Parallelizing uncertain skyline computation against n ‐of‐ N data streaming model

Summary The skyline query over uncertain data streams, as an important aspect of big data analysis, plays a significant role in domains such as environment monitoring, decision‐making, and data mining. The skyline query over uncertain data streams with sliding window model always focuses on the most recent N streaming items, which cannot meet the query requirements of different window scales at the same time. To improve the query flexibility and efficiency, we propose an efficient parallel method for processing uncertain n ‐of‐ N skyline queries; that is, computing the skyline for the most recent n (∀ n  ≤  N ) items in parallel. Specifically, we first propose a framework for parallelizing the query computation for uncertain n ‐of‐ N skylines. Furthermore, we put forward a sliding window partitioning strategy as well as a streaming items mapping strategy to realize the load balance for each node.
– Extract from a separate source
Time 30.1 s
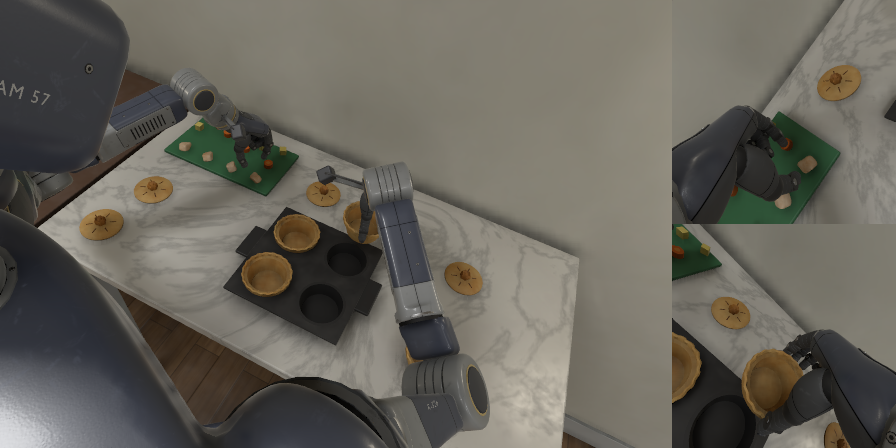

In addition, we define a spatial index structure R S T based on R ‐tree to organize the elements within each individual sliding window and candidate set in each which can significantly improve the dominance tests. Most importantly, we provide an encoding interval scheme to transform the n ‐of‐ N query into stabbing query in each compute node, which can greatly minimize the query scope and improve the query efficiency. In addition, we use a red‐black tree named R B I to store all stabbing intervals. Extensive experimental results demonstrate that the proposals are efficient and can greatly meet the query requirement of users in real applications.